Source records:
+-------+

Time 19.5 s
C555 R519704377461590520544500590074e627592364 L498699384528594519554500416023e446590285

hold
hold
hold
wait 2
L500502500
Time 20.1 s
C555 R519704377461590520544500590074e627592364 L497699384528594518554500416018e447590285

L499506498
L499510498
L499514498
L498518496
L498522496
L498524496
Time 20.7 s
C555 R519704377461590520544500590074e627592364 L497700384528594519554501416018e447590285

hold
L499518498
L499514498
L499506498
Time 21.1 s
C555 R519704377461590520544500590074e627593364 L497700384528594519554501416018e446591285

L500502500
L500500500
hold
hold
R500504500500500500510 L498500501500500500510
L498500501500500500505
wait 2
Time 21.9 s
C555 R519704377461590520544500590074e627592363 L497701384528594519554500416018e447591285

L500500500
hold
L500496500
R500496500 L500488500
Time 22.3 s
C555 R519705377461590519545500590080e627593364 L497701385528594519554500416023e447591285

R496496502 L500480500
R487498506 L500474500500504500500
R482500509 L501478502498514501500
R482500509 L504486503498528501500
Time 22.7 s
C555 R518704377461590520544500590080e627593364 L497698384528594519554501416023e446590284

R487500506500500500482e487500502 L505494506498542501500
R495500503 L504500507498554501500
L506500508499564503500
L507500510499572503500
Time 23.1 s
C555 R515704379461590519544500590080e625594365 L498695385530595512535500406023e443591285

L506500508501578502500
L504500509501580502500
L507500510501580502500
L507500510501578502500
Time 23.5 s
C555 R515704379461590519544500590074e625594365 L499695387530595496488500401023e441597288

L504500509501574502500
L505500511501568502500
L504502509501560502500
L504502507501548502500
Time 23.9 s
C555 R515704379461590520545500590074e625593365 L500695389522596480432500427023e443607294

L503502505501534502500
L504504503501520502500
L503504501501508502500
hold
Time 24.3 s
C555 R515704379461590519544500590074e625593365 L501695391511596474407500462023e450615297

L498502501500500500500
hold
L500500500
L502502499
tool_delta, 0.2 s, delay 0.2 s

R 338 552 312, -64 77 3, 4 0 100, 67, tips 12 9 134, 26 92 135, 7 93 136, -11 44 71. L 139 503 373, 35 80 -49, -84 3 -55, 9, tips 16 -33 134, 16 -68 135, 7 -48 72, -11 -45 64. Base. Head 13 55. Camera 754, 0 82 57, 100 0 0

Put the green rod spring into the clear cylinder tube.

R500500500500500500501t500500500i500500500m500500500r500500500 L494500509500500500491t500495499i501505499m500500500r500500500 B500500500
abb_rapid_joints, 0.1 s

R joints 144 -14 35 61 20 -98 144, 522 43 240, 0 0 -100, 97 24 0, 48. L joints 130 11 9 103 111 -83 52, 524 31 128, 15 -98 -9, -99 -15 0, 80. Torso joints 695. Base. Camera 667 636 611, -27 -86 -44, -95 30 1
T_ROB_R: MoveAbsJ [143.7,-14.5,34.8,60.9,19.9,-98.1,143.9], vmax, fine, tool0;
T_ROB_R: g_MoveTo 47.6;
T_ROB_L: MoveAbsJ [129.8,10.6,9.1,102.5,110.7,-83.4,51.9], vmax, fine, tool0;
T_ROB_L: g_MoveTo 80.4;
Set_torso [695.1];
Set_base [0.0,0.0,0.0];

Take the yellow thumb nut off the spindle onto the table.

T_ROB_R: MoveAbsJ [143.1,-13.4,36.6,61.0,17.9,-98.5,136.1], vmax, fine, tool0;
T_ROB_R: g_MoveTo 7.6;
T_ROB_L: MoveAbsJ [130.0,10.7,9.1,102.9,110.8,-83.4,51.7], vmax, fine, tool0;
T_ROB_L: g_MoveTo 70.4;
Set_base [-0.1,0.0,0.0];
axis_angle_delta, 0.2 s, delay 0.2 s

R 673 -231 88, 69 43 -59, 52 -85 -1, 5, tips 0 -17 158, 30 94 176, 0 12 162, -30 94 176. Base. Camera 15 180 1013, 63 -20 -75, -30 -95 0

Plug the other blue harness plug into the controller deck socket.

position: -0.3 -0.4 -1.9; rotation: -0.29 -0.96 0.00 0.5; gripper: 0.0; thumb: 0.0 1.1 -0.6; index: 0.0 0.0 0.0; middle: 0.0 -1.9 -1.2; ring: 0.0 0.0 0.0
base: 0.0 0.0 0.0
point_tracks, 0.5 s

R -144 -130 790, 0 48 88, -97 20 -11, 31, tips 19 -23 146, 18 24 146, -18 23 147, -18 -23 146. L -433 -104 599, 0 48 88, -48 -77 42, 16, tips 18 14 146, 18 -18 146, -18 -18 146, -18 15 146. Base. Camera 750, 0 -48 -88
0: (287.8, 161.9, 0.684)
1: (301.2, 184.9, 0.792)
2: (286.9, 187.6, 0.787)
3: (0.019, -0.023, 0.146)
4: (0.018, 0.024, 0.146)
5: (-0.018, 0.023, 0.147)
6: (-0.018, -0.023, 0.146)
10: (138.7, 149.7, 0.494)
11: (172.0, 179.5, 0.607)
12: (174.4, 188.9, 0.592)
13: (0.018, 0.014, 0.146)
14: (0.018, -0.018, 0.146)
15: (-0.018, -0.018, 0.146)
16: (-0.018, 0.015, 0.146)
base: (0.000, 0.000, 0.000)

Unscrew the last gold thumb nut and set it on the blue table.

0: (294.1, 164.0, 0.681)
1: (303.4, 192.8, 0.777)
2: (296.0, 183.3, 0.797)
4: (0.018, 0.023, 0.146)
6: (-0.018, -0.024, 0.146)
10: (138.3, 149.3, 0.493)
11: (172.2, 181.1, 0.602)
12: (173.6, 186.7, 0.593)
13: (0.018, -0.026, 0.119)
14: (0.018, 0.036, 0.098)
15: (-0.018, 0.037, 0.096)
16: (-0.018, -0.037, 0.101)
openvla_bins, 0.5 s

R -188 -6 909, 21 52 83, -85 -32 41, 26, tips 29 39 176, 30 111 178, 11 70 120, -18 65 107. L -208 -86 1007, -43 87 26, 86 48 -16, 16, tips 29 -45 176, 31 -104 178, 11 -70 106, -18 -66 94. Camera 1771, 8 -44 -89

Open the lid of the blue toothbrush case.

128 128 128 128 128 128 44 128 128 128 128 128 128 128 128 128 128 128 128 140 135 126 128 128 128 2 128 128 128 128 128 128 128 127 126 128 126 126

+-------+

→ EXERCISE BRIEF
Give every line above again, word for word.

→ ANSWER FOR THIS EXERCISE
Time 19.5 s
C555 R519704377461590520544500590074e627592364 L498699384528594519554500416023e446590285

hold
hold
hold
wait 2
L500502500
Time 20.1 s
C555 R519704377461590520544500590074e627592364 L497699384528594518554500416018e447590285

L499506498
L499510498
L499514498
L498518496
L498522496
L498524496
Time 20.7 s
C555 R519704377461590520544500590074e627592364 L497700384528594519554501416018e447590285

hold
L499518498
L499514498
L499506498
Time 21.1 s
C555 R519704377461590520544500590074e627593364 L497700384528594519554501416018e446591285

L500502500
L500500500
hold
hold
R500504500500500500510 L498500501500500500510
L498500501500500500505
wait 2
Time 21.9 s
C555 R519704377461590520544500590074e627592363 L497701384528594519554500416018e447591285

L500500500
hold
L500496500
R500496500 L500488500
Time 22.3 s
C555 R519705377461590519545500590080e627593364 L497701385528594519554500416023e447591285

R496496502 L500480500
R487498506 L500474500500504500500
R482500509 L501478502498514501500
R482500509 L504486503498528501500
Time 22.7 s
C555 R518704377461590520544500590080e627593364 L497698384528594519554501416023e446590284

R487500506500500500482e487500502 L505494506498542501500
R495500503 L504500507498554501500
L506500508499564503500
L507500510499572503500
Time 23.1 s
C555 R515704379461590519544500590080e625594365 L498695385530595512535500406023e443591285

L506500508501578502500
L504500509501580502500
L507500510501580502500
L507500510501578502500
Time 23.5 s
C555 R515704379461590519544500590074e625594365 L499695387530595496488500401023e441597288

L504500509501574502500
L505500511501568502500
L504502509501560502500
L504502507501548502500
Time 23.9 s
C555 R515704379461590520545500590074e625593365 L500695389522596480432500427023e443607294

L503502505501534502500
L504504503501520502500
L503504501501508502500
hold
Time 24.3 s
C555 R515704379461590519544500590074e625593365 L501695391511596474407500462023e450615297

L498502501500500500500
hold
L500500500
L502502499
tool_delta, 0.2 s, delay 0.2 s

R 338 552 312, -64 77 3, 4 0 100, 67, tips 12 9 134, 26 92 135, 7 93 136, -11 44 71. L 139 503 373, 35 80 -49, -84 3 -55, 9, tips 16 -33 134, 16 -68 135, 7 -48 72, -11 -45 64. Base. Head 13 55. Camera 754, 0 82 57, 100 0 0

Put the green rod spring into the clear cylinder tube.

R500500500500500500501t500500500i500500500m500500500r500500500 L494500509500500500491t500495499i501505499m500500500r500500500 B500500500
abb_rapid_joints, 0.1 s

R joints 144 -14 35 61 20 -98 144, 522 43 240, 0 0 -100, 97 24 0, 48. L joints 130 11 9 103 111 -83 52, 524 31 128, 15 -98 -9, -99 -15 0, 80. Torso joints 695. Base. Camera 667 636 611, -27 -86 -44, -95 30 1
T_ROB_R: MoveAbsJ [143.7,-14.5,34.8,60.9,19.9,-98.1,143.9], vmax, fine, tool0;
T_ROB_R: g_MoveTo 47.6;
T_ROB_L: MoveAbsJ [129.8,10.6,9.1,102.5,110.7,-83.4,51.9], vmax, fine, tool0;
T_ROB_L: g_MoveTo 80.4;
Set_torso [695.1];
Set_base [0.0,0.0,0.0];

Take the yellow thumb nut off the spindle onto the table.

T_ROB_R: MoveAbsJ [143.1,-13.4,36.6,61.0,17.9,-98.5,136.1], vmax, fine, tool0;
T_ROB_R: g_MoveTo 7.6;
T_ROB_L: MoveAbsJ [130.0,10.7,9.1,102.9,110.8,-83.4,51.7], vmax, fine, tool0;
T_ROB_L: g_MoveTo 70.4;
Set_base [-0.1,0.0,0.0];
axis_angle_delta, 0.2 s, delay 0.2 s

R 673 -231 88, 69 43 -59, 52 -85 -1, 5, tips 0 -17 158, 30 94 176, 0 12 162, -30 94 176. Base. Camera 15 180 1013, 63 -20 -75, -30 -95 0

Plug the other blue harness plug into the controller deck socket.

position: -0.3 -0.4 -1.9; rotation: -0.29 -0.96 0.00 0.5; gripper: 0.0; thumb: 0.0 1.1 -0.6; index: 0.0 0.0 0.0; middle: 0.0 -1.9 -1.2; ring: 0.0 0.0 0.0
base: 0.0 0.0 0.0
point_tracks, 0.5 s

R -144 -130 790, 0 48 88, -97 20 -11, 31, tips 19 -23 146, 18 24 146, -18 23 147, -18 -23 146. L -433 -104 599, 0 48 88, -48 -77 42, 16, tips 18 14 146, 18 -18 146, -18 -18 146, -18 15 146. Base. Camera 750, 0 -48 -88
0: (287.8, 161.9, 0.684)
1: (301.2, 184.9, 0.792)
2: (286.9, 187.6, 0.787)
3: (0.019, -0.023, 0.146)
4: (0.018, 0.024, 0.146)
5: (-0.018, 0.023, 0.147)
6: (-0.018, -0.023, 0.146)
10: (138.7, 149.7, 0.494)
11: (172.0, 179.5, 0.607)
12: (174.4, 188.9, 0.592)
13: (0.018, 0.014, 0.146)
14: (0.018, -0.018, 0.146)
15: (-0.018, -0.018, 0.146)
16: (-0.018, 0.015, 0.146)
base: (0.000, 0.000, 0.000)

Unscrew the last gold thumb nut and set it on the blue table.

0: (294.1, 164.0, 0.681)
1: (303.4, 192.8, 0.777)
2: (296.0, 183.3, 0.797)
4: (0.018, 0.023, 0.146)
6: (-0.018, -0.024, 0.146)
10: (138.3, 149.3, 0.493)
11: (172.2, 181.1, 0.602)
12: (173.6, 186.7, 0.593)
13: (0.018, -0.026, 0.119)
14: (0.018, 0.036, 0.098)
15: (-0.018, 0.037, 0.096)
16: (-0.018, -0.037, 0.101)
openvla_bins, 0.5 s

R -188 -6 909, 21 52 83, -85 -32 41, 26, tips 29 39 176, 30 111 178, 11 70 120, -18 65 107. L -208 -86 1007, -43 87 26, 86 48 -16, 16, tips 29 -45 176, 31 -104 178, 11 -70 106, -18 -66 94. Camera 1771, 8 -44 -89

Open the lid of the blue toothbrush case.

128 128 128 128 128 128 44 128 128 128 128 128 128 128 128 128 128 128 128 140 135 126 128 128 128 2 128 128 128 128 128 128 128 127 126 128 126 126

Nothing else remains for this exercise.